Orillia was first assigned to Halifax Local Defence Force upon arrival. She served with them until 23 May 1941 when she was assigned as an original member of Newfoundland Escort Force operating out of St. John's, Newfoundland. During this time she was assigned to convoy SC 42, a slow convoy. Orillia was part of an escort group that included the destroyer HMCS Skeena, and corvettes HMCS Alberni and Kenogami. The convoy sailed directly into the path of a U-boat wolfpack of 14 u-boats. During the running battle the Orillia dropped back to pick up survivors and eventually stood by the damaged tanker Tahchee and towed her to Iceland. However the commander, Lieutenant Commander Ted Briggs, RNCR, failed to notify his senior officer that he was doing so for some time, depriving the convoy of one of her few escorts. Though a great humanitarian gesture this added to the mayhem within the convoy. Sixteen ships were sunk during the battle.

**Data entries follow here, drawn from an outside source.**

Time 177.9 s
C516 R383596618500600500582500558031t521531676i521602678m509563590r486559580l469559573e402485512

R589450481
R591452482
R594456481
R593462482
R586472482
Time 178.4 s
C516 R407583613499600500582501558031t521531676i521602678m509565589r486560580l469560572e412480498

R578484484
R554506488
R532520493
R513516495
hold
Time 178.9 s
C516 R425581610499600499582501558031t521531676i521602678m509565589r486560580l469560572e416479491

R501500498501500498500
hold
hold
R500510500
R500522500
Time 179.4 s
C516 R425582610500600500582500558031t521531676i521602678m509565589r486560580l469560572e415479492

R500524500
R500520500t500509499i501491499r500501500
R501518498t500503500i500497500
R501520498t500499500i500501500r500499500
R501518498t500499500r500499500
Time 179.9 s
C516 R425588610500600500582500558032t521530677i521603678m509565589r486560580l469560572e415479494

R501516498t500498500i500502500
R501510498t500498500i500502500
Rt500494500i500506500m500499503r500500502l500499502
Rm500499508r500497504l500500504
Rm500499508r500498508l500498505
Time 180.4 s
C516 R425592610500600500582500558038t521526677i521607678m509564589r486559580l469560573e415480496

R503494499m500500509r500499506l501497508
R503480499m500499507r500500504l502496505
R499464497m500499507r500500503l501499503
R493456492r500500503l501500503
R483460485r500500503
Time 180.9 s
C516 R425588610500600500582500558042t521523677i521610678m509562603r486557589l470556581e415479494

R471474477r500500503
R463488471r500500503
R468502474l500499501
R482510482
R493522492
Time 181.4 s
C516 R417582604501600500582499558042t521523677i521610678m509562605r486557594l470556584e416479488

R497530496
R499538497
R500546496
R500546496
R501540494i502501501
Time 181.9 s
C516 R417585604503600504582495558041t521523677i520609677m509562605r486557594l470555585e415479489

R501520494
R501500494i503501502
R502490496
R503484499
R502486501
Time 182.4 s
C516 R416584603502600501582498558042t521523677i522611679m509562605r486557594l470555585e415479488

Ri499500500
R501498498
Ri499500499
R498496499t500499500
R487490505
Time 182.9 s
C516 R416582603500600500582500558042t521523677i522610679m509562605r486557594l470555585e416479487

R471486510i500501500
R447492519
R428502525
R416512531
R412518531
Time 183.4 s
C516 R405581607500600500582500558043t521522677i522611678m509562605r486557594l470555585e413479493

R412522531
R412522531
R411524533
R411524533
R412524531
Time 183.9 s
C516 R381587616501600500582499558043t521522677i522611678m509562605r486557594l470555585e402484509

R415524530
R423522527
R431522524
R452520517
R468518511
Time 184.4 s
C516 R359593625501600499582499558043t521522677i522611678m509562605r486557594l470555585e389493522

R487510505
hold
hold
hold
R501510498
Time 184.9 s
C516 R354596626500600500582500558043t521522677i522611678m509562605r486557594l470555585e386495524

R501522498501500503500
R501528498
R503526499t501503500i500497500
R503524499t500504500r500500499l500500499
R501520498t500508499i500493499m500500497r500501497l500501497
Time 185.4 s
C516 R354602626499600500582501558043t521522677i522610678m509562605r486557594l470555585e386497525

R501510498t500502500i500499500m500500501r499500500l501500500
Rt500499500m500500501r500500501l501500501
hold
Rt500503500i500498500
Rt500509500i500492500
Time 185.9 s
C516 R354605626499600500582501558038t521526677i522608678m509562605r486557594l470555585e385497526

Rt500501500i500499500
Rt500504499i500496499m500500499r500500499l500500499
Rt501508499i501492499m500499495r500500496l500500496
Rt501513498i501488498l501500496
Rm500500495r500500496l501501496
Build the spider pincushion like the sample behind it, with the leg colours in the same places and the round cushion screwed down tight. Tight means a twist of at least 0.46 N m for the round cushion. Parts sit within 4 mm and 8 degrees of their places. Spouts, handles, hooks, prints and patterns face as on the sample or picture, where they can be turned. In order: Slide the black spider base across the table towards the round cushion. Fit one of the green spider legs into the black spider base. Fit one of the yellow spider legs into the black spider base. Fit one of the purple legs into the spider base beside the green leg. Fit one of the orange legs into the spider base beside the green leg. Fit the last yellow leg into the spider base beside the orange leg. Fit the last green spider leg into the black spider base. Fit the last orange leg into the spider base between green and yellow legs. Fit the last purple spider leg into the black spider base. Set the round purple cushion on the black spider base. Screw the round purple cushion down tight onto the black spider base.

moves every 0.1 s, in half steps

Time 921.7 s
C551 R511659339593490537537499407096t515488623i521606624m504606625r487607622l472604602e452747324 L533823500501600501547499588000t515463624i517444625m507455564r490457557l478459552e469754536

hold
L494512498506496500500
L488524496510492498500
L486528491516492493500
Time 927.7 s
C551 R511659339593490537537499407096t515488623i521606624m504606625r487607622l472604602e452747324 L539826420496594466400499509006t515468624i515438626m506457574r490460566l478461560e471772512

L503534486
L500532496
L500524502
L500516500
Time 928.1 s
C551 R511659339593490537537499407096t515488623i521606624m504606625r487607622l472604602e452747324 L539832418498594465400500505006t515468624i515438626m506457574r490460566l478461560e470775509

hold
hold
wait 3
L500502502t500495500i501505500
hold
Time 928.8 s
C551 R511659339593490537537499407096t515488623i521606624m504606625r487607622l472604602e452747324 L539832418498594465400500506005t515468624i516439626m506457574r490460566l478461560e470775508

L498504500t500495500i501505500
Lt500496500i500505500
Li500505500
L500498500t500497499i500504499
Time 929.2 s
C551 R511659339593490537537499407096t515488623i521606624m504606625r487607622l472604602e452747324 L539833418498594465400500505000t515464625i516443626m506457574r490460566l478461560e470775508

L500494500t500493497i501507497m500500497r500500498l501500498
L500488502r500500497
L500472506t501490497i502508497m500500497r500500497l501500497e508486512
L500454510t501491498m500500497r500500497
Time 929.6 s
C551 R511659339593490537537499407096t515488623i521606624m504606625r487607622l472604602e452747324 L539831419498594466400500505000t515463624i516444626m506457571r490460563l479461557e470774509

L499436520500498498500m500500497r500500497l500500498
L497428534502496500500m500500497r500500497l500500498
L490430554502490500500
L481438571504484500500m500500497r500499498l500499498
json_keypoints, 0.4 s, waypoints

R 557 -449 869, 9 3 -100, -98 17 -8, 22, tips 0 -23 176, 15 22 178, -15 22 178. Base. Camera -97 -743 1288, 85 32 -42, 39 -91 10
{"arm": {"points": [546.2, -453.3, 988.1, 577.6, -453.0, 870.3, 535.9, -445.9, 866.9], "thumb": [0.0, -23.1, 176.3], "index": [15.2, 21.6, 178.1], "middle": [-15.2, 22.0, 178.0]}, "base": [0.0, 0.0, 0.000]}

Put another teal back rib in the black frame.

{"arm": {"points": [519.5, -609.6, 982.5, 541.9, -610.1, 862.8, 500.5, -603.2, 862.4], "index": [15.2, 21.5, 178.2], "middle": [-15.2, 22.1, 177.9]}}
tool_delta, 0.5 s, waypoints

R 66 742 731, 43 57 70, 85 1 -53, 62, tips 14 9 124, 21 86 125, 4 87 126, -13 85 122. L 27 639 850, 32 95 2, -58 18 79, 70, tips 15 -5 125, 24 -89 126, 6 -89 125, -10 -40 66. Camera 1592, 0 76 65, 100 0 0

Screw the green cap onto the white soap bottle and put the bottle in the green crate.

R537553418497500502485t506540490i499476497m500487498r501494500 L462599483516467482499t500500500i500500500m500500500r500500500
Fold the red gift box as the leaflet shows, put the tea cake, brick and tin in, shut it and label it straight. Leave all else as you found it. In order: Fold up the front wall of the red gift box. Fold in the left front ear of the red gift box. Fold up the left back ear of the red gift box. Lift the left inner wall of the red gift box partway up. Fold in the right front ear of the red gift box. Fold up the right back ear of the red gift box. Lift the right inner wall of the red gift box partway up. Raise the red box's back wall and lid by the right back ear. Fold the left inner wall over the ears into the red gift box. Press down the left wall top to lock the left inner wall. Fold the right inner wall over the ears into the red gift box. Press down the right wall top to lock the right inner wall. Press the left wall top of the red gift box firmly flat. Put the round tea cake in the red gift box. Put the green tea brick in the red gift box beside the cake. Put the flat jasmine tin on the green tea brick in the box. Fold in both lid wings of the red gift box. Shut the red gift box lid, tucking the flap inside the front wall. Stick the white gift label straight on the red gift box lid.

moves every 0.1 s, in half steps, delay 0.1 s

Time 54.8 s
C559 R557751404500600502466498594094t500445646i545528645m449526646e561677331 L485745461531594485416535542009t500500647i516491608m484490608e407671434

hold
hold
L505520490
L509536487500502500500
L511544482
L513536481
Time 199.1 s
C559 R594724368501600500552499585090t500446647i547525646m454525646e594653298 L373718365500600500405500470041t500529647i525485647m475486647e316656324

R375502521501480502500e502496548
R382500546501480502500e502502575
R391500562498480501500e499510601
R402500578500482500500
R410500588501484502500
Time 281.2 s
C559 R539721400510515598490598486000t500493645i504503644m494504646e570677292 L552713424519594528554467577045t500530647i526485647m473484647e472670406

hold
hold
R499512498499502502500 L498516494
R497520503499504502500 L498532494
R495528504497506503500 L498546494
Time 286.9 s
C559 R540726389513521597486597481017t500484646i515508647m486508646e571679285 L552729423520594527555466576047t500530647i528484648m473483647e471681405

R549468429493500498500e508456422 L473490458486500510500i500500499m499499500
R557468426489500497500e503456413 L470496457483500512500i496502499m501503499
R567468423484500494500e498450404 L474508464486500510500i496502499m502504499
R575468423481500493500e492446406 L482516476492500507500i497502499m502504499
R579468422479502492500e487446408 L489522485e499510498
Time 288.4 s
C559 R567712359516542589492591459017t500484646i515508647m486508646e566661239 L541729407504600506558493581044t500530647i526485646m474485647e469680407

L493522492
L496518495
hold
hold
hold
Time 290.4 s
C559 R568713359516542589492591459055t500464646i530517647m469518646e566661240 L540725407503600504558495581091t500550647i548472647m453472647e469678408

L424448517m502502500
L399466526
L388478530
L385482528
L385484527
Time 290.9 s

On 24 December 1941 she was sent for a refit at Halifax. Upon completion of the refit she joined Escort Group (EG) C-1 and was sent to work up at Tobermory for three weeks. Orillia spent until January 1944 escorting convoys on the Newfy-Derry run. She joined Escort Group C-2 in November 1942 and worked with them until her next refit in March 1944.

Orillia was sent to Liverpool for a lengthy refit, where they lengthened her fo'c'sle. After completing the refit she spent the rest of the war as part of EG W-2.

She was paid off on 2 July 1945 at Sorel. The ship was sold for scrapping in January 1951 and broken up in Hamilton, Ontario.